Asking this question should surface if any outliers were eliminated and the reasoning behind them, allowing you to also participate in evaluating whether an outlier truly is just such a thing. One must do this with caution – just because something is a rare occurrence, such as a stock market bubble or crash, doesn’t mean they are an outlier. As history has shown, bubbles and crashes are in fact repeating events.
3. Why Are the Variables Selected Appropriate?
Because we use terms such as independent and dependent variable, and we make statements about the results such as the “change in this value is associated with a change in that value”, and there is an underlying human tendency to create cause and effect explanations even when there are not any, we can be vulnerable to associating meaning to the analysis when we should not.
There is an old saying in analysis that “correlation is not causation”. For example, let’s consider having a cough and a stuffy nose.

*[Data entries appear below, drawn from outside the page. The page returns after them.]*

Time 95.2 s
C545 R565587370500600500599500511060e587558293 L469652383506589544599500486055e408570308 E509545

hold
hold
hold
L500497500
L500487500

If we regress one of these factors on another we will likely get very good regression statistics. Yet, did our cough cause our stuffy nose? Did our stuffy nose cause our cough? In all likelihood the
cause is a variable not part of our analysis – a cold or flu virus!
What Causes What?
Figure O shows the results of our original Figure A regression compared to the results when the data is “flipped” – in other words what used to be X is now Y, and what is Y is now X. The values for the estimates are slightly different, but the r-squared and F statistics are exactly the same and indicate high probability.
So, does X cause Y, or does Y cause X? Both are plausible solutions. Determining the circumstances under which we can determine causation is a qualitative judgment, and likely one that should be reviewed.

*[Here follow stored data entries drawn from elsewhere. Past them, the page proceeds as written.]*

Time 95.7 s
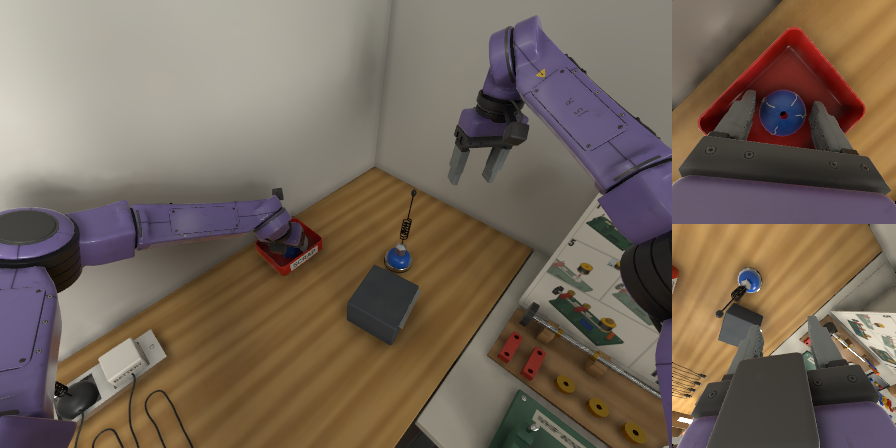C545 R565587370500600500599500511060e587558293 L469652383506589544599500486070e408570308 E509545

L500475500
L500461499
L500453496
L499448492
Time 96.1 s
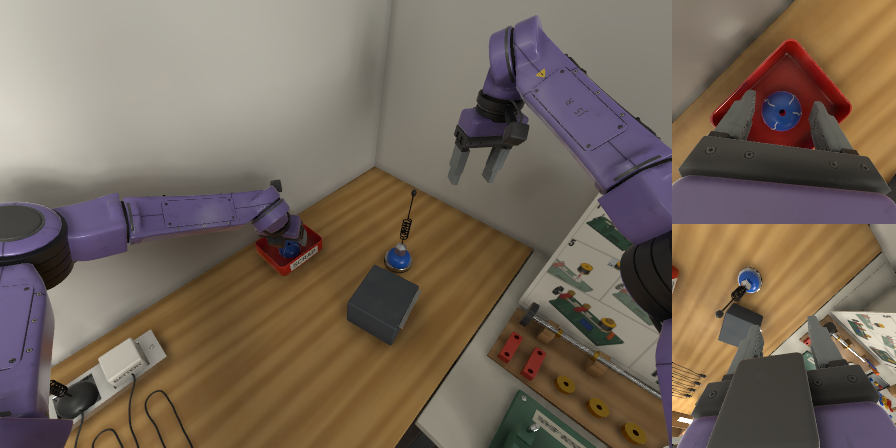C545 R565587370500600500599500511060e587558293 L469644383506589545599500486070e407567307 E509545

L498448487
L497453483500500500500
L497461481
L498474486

4. Are Variables Measuring What We Want Them To?
Given that access to data is sometimes difficult, there is a temptation to use the data that is provided. However, depending on what we hope to learn from our analysis it might not be in the best format…or it might not be appropriate at all!
There are times when we want to understand the changes in things. For example, we need to construct a hedge ratio for a particular risk we wish to mitigate. In this case it is the changes that we need to protect against. If corn is $2 or if it is $6, if it moves by 30 cents I want my hedge instrument to move in likewise fashion.
So to examine how this can impact things, I took the original data set and converted it to percentage changes. This means that if the original set had X at 25 and Y at 40, and the next X value was at 30 and the next Y value at 42, then the transformed
data set would be X = 20% ((30-25)/25) and Y= 5% ((42-40)/40).
Figure P shows how this change in data dramatically impacts our results. From a relatively high r-square in the 70’s we go to one close to 0, essentially no relationship between the movement of X and the movement of Y!
And all due to simply transforming the existing data.
Regression analysis is comprised of a series of equation and assumptions. It can be used to generate extremely useful and valuable insights, but those who are going to rely on this output to support important decisions need to dig into the results in order to determine whether the analysis is in fact reliable or not.
· What questions would you recommend someone ask when presented with the output of a regression analysis?